God’s blessings are not available to us because of what we’ve done.  They are there because of who we are, people loved by God.


8 thoughts on “A Reluctant Lover

  1. “We love because He first loved us.”

    That’s in the Bible (somewhere).

    “God’s blessings are not available to us because of what we’ve done. They are there because of who we are, people loved by God.”

    Well said! Amen!

  2. ” God’s blessings are not available to us because of what we’ve done. They are their because of who we are, people loved by God.”

    Amen, Tim!

    Well said.

    God helps those who can not help themselves……

    He also blesses the undeserving….
    I am completely totally undeserving of His grace & forgiveness……..

    But because HE loved me, He gave His son so I can receive the gift of Eternal life.
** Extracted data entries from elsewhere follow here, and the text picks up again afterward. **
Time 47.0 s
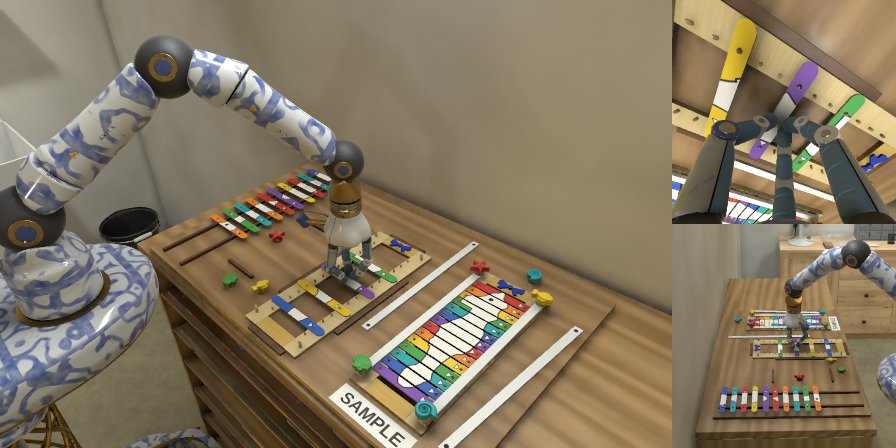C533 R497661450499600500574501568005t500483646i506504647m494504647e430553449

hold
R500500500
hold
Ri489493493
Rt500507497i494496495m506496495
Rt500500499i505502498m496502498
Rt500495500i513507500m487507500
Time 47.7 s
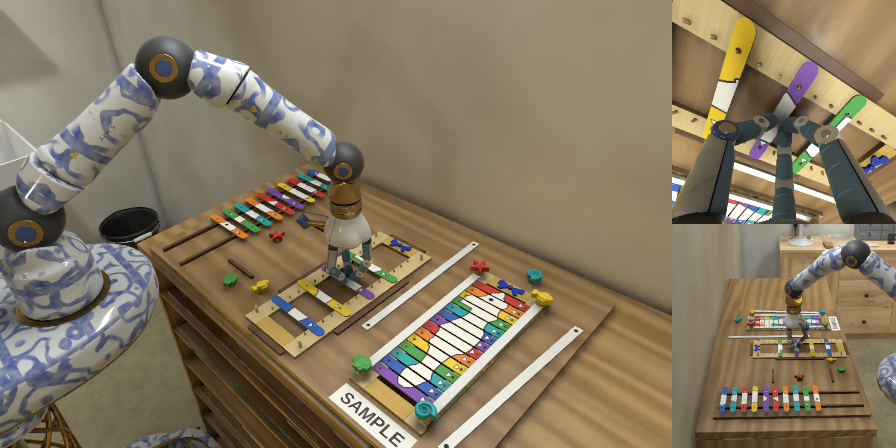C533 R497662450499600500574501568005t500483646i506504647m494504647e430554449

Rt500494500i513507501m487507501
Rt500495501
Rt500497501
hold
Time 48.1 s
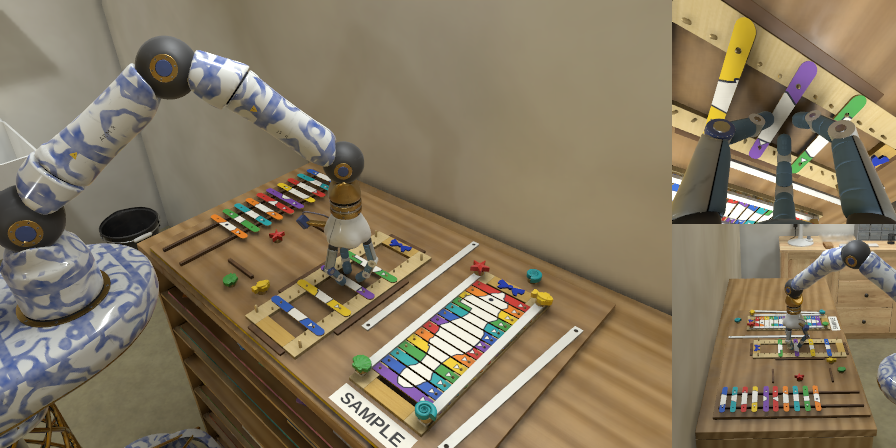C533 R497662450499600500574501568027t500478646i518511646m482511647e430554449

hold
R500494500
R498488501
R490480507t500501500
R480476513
    Wow, that knocks my socks off!

    That is the GOOD news, or shall I say GREAT news —


  3. I do believe there are blessings that we receive because of our obedience to God, even though we don’t always notice them and/or may not receive them in this life. And, yes, there are plenty of blessings that we receive simply because we are God’s children.
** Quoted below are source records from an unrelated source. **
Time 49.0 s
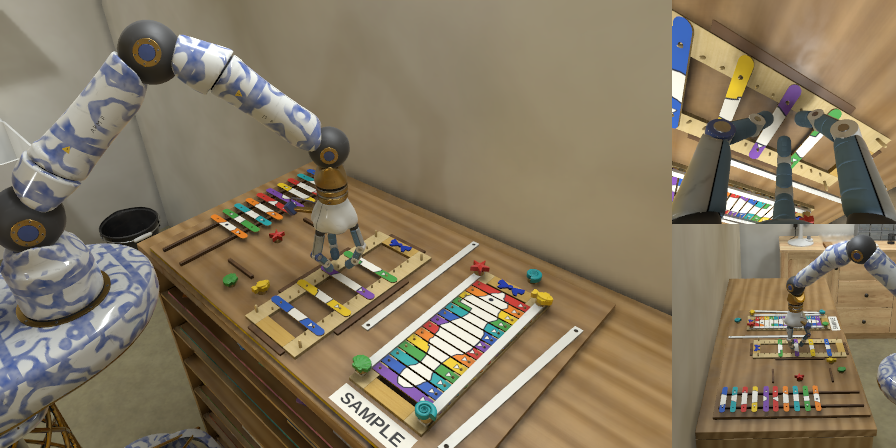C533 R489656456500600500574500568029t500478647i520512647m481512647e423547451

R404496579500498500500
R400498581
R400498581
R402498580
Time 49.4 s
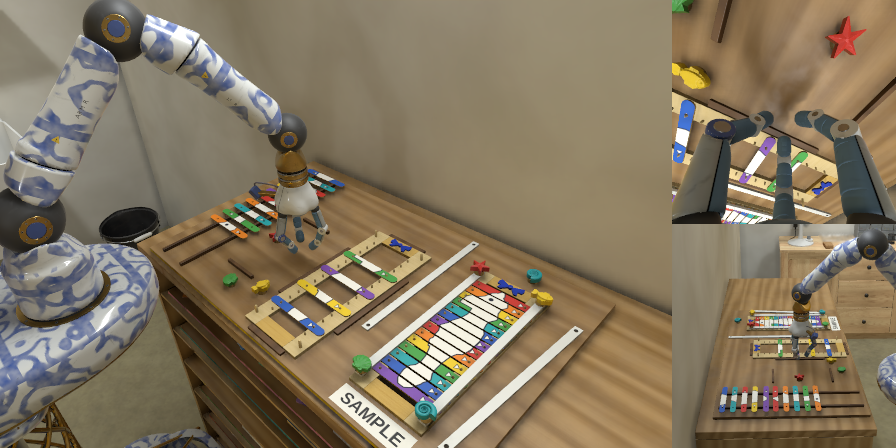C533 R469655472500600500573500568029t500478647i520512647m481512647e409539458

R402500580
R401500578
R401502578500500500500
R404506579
    Unfortunately, there are those (in both Mormonism and in evangelical Christianity, especially among the prosperity-gospel types) who take the concept too far. They seem to want to turn God into some sort of a cash register — hey, if I pay my tithing, my bills will be paid, and if I double-tithe, I’ll be rich! That sort of thinking really rubs me the wrong way (partly because it seems those who preach it have the biggest followings on TV). Sometimes, I think, we’re meant to suffer (but I wouldn’t go to the extreme and say, as I have heard some day, that persecution is a sign we must be doing something right).

    I’m prompted to post this in part because of a discussion on another thread:

    Shematwater said in part:

    In my mind, as I have read the scriptures, if you do not enter into a covenant with God you will not receive the blessings. If you have received the blessings than you have entered into a covenant.
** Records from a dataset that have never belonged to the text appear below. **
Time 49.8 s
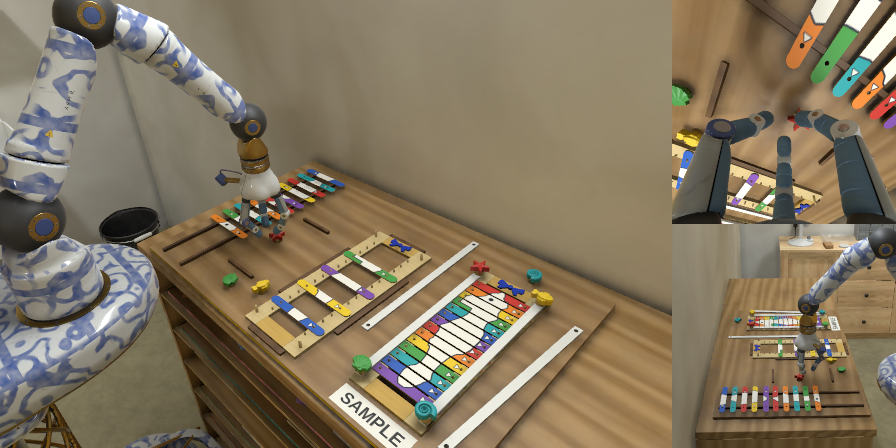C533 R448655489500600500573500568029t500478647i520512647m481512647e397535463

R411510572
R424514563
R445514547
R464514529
    To which Katie L. responded in part:

    Where does grace fit into your worldview?

    It’s a good question. But I think the same question needs to be asked of the other side. So in response to the original post, I would ask this of Tim, and perhaps of Theoldadam and Gloria as well: Are you saying that there are no blessings that come about because of the choices we make? If your answer is no, then what do you think is the connection between our behavior and the blessings we get? I’d appreciate a clarification of your thoughts, as it may help may clarify my own. Thanks.

  4. I think we do get blessings. But they are not what the world would normally think of as blessings.

    St. Paul was run from town to town, beaten, stoned, jailed…and he called these blessings from God.

    Look at the lives of the apostles. They had a rough go of it and all but one died horrible deaths. Surely they were worthy of “blessings”.

    Then, look around. Many in life who are not even believers do quite well and receive (as the result of their hard work or inheritances) lots of ease and comforts. That goes for many in the church as well.

    So, I guess it’s a mixed bag.

    I do know that when we live within the law, both civil and God’s law, we avoid a lot of the discomfort and results of a sinful life. In that way, I guess we would be blessed.

    Just my opinion.

  5. I have tried Catholicism and Mormonism. The truth is I am just looking for truth, not faith. Love and virtues are all that interest me. I believe religions and the Bible are just stories, manifestations of fear, hope, and man’s need to be led and manipulated….to belong. Not to mention church leaders’ drive to exploit the flocks. Membership is reassuring and it tempers the fear of death.

    The truth is I am an Atheist. All of my efforts to seek enlightenment were hypocritical.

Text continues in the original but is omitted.